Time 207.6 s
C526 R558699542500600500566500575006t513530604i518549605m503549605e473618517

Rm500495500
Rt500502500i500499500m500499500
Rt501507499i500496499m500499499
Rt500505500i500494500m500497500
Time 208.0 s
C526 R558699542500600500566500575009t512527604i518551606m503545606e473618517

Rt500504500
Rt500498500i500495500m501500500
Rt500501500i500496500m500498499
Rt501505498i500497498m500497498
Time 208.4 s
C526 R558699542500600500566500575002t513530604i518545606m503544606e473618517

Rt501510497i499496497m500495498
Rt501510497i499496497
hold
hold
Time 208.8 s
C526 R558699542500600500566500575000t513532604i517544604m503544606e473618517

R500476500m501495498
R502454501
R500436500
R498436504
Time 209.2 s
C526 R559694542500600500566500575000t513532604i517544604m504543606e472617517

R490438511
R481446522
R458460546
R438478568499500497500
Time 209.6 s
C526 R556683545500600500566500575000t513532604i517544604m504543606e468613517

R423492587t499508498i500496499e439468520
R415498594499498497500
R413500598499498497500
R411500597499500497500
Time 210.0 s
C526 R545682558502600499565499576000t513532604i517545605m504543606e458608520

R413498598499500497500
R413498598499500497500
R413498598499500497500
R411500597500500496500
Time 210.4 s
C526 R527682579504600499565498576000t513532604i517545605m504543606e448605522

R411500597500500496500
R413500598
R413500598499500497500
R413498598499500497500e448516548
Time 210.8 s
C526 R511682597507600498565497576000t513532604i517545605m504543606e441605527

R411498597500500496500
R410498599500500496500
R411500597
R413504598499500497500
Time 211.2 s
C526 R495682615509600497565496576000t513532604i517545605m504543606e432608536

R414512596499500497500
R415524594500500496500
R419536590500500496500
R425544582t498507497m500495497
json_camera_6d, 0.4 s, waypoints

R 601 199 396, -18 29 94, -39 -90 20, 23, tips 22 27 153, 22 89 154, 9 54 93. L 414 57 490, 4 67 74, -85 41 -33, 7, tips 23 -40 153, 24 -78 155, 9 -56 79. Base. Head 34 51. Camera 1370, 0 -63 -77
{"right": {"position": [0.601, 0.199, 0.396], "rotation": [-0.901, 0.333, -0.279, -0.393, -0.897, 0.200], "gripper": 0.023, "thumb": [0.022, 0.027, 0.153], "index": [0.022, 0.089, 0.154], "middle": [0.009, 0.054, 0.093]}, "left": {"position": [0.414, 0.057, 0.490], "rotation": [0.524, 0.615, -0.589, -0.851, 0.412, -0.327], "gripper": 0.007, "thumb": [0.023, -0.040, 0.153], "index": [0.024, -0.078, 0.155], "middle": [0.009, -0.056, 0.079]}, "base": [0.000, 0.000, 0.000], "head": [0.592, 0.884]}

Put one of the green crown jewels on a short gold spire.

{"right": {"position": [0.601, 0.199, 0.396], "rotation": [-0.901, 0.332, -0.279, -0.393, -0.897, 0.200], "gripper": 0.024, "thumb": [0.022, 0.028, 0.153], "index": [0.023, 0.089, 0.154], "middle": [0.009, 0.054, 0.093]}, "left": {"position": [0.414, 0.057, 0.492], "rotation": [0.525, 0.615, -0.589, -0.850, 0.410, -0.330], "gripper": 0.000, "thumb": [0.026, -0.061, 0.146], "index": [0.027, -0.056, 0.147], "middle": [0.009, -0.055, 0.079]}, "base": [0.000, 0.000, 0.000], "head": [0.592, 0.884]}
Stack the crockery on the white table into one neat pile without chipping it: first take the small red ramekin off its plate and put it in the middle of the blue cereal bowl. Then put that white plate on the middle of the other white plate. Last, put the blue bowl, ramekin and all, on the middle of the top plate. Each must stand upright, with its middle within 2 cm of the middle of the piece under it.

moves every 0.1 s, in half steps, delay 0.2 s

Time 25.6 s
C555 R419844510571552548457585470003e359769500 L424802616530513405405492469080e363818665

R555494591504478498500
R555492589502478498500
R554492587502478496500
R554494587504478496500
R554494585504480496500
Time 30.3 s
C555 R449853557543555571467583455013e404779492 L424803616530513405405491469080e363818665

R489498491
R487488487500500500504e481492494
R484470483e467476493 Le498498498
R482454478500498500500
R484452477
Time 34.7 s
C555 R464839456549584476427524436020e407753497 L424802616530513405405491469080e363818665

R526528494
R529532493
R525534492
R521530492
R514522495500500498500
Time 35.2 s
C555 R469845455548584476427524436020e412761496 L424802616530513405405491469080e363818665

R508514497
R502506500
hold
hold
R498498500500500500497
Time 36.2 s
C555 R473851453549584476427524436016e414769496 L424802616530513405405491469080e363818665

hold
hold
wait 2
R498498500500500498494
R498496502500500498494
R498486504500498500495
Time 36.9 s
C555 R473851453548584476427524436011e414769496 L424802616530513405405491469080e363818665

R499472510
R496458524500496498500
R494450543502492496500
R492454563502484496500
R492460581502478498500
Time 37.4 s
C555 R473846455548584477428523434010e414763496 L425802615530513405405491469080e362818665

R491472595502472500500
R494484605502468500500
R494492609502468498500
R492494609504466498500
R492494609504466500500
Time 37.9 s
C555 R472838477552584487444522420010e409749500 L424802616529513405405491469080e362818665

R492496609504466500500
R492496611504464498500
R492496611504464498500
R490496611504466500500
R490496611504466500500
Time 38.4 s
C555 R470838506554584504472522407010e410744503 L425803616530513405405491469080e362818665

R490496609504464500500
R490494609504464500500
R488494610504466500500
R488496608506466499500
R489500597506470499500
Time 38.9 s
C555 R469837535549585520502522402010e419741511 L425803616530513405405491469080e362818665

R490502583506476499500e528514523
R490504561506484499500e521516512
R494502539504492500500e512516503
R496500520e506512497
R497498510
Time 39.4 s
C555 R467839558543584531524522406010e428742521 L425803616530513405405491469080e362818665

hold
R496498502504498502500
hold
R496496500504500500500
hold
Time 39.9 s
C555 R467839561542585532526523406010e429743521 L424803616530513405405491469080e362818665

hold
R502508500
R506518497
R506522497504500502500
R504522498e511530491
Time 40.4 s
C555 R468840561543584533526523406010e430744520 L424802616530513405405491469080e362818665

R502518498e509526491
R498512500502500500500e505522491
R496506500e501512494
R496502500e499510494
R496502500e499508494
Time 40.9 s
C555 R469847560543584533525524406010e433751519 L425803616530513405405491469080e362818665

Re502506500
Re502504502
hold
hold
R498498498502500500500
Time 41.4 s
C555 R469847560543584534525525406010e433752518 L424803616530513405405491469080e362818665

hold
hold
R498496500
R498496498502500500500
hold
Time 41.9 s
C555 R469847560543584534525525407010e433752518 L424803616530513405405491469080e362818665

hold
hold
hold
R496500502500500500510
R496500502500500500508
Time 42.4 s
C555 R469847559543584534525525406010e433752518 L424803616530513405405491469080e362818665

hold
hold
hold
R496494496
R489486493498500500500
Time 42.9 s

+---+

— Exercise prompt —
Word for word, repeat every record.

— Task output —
Time 207.6 s
C526 R558699542500600500566500575006t513530604i518549605m503549605e473618517

Rm500495500
Rt500502500i500499500m500499500
Rt501507499i500496499m500499499
Rt500505500i500494500m500497500
Time 208.0 s
C526 R558699542500600500566500575009t512527604i518551606m503545606e473618517

Rt500504500
Rt500498500i500495500m501500500
Rt500501500i500496500m500498499
Rt501505498i500497498m500497498
Time 208.4 s
C526 R558699542500600500566500575002t513530604i518545606m503544606e473618517

Rt501510497i499496497m500495498
Rt501510497i499496497
hold
hold
Time 208.8 s
C526 R558699542500600500566500575000t513532604i517544604m503544606e473618517

R500476500m501495498
R502454501
R500436500
R498436504
Time 209.2 s
C526 R559694542500600500566500575000t513532604i517544604m504543606e472617517

R490438511
R481446522
R458460546
R438478568499500497500
Time 209.6 s
C526 R556683545500600500566500575000t513532604i517544604m504543606e468613517

R423492587t499508498i500496499e439468520
R415498594499498497500
R413500598499498497500
R411500597499500497500
Time 210.0 s
C526 R545682558502600499565499576000t513532604i517545605m504543606e458608520

R413498598499500497500
R413498598499500497500
R413498598499500497500
R411500597500500496500
Time 210.4 s
C526 R527682579504600499565498576000t513532604i517545605m504543606e448605522

R411500597500500496500
R413500598
R413500598499500497500
R413498598499500497500e448516548
Time 210.8 s
C526 R511682597507600498565497576000t513532604i517545605m504543606e441605527

R411498597500500496500
R410498599500500496500
R411500597
R413504598499500497500
Time 211.2 s
C526 R495682615509600497565496576000t513532604i517545605m504543606e432608536

R414512596499500497500
R415524594500500496500
R419536590500500496500
R425544582t498507497m500495497
json_camera_6d, 0.4 s, waypoints

R 601 199 396, -18 29 94, -39 -90 20, 23, tips 22 27 153, 22 89 154, 9 54 93. L 414 57 490, 4 67 74, -85 41 -33, 7, tips 23 -40 153, 24 -78 155, 9 -56 79. Base. Head 34 51. Camera 1370, 0 -63 -77
{"right": {"position": [0.601, 0.199, 0.396], "rotation": [-0.901, 0.333, -0.279, -0.393, -0.897, 0.200], "gripper": 0.023, "thumb": [0.022, 0.027, 0.153], "index": [0.022, 0.089, 0.154], "middle": [0.009, 0.054, 0.093]}, "left": {"position": [0.414, 0.057, 0.490], "rotation": [0.524, 0.615, -0.589, -0.851, 0.412, -0.327], "gripper": 0.007, "thumb": [0.023, -0.040, 0.153], "index": [0.024, -0.078, 0.155], "middle": [0.009, -0.056, 0.079]}, "base": [0.000, 0.000, 0.000], "head": [0.592, 0.884]}

Put one of the green crown jewels on a short gold spire.

{"right": {"position": [0.601, 0.199, 0.396], "rotation": [-0.901, 0.332, -0.279, -0.393, -0.897, 0.200], "gripper": 0.024, "thumb": [0.022, 0.028, 0.153], "index": [0.023, 0.089, 0.154], "middle": [0.009, 0.054, 0.093]}, "left": {"position": [0.414, 0.057, 0.492], "rotation": [0.525, 0.615, -0.589, -0.850, 0.410, -0.330], "gripper": 0.000, "thumb": [0.026, -0.061, 0.146], "index": [0.027, -0.056, 0.147], "middle": [0.009, -0.055, 0.079]}, "base": [0.000, 0.000, 0.000], "head": [0.592, 0.884]}
Stack the crockery on the white table into one neat pile without chipping it: first take the small red ramekin off its plate and put it in the middle of the blue cereal bowl. Then put that white plate on the middle of the other white plate. Last, put the blue bowl, ramekin and all, on the middle of the top plate. Each must stand upright, with its middle within 2 cm of the middle of the piece under it.

moves every 0.1 s, in half steps, delay 0.2 s

Time 25.6 s
C555 R419844510571552548457585470003e359769500 L424802616530513405405492469080e363818665

R555494591504478498500
R555492589502478498500
R554492587502478496500
R554494587504478496500
R554494585504480496500
Time 30.3 s
C555 R449853557543555571467583455013e404779492 L424803616530513405405491469080e363818665

R489498491
R487488487500500500504e481492494
R484470483e467476493 Le498498498
R482454478500498500500
R484452477
Time 34.7 s
C555 R464839456549584476427524436020e407753497 L424802616530513405405491469080e363818665

R526528494
R529532493
R525534492
R521530492
R514522495500500498500
Time 35.2 s
C555 R469845455548584476427524436020e412761496 L424802616530513405405491469080e363818665

R508514497
R502506500
hold
hold
R498498500500500500497
Time 36.2 s
C555 R473851453549584476427524436016e414769496 L424802616530513405405491469080e363818665

hold
hold
wait 2
R498498500500500498494
R498496502500500498494
R498486504500498500495
Time 36.9 s
C555 R473851453548584476427524436011e414769496 L424802616530513405405491469080e363818665

R499472510
R496458524500496498500
R494450543502492496500
R492454563502484496500
R492460581502478498500
Time 37.4 s
C555 R473846455548584477428523434010e414763496 L425802615530513405405491469080e362818665

R491472595502472500500
R494484605502468500500
R494492609502468498500
R492494609504466498500
R492494609504466500500
Time 37.9 s
C555 R472838477552584487444522420010e409749500 L424802616529513405405491469080e362818665

R492496609504466500500
R492496611504464498500
R492496611504464498500
R490496611504466500500
R490496611504466500500
Time 38.4 s
C555 R470838506554584504472522407010e410744503 L425803616530513405405491469080e362818665

R490496609504464500500
R490494609504464500500
R488494610504466500500
R488496608506466499500
R489500597506470499500
Time 38.9 s
C555 R469837535549585520502522402010e419741511 L425803616530513405405491469080e362818665

R490502583506476499500e528514523
R490504561506484499500e521516512
R494502539504492500500e512516503
R496500520e506512497
R497498510
Time 39.4 s
C555 R467839558543584531524522406010e428742521 L425803616530513405405491469080e362818665

hold
R496498502504498502500
hold
R496496500504500500500
hold
Time 39.9 s
C555 R467839561542585532526523406010e429743521 L424803616530513405405491469080e362818665

hold
R502508500
R506518497
R506522497504500502500
R504522498e511530491
Time 40.4 s
C555 R468840561543584533526523406010e430744520 L424802616530513405405491469080e362818665

R502518498e509526491
R498512500502500500500e505522491
R496506500e501512494
R496502500e499510494
R496502500e499508494
Time 40.9 s
C555 R469847560543584533525524406010e433751519 L425803616530513405405491469080e362818665

Re502506500
Re502504502
hold
hold
R498498498502500500500
Time 41.4 s
C555 R469847560543584534525525406010e433752518 L424803616530513405405491469080e362818665

hold
hold
R498496500
R498496498502500500500
hold
Time 41.9 s
C555 R469847560543584534525525407010e433752518 L424803616530513405405491469080e362818665

hold
hold
hold
R496500502500500500510
R496500502500500500508
Time 42.4 s
C555 R469847559543584534525525406010e433752518 L424803616530513405405491469080e362818665

hold
hold
hold
R496494496
R489486493498500500500
Time 42.9 s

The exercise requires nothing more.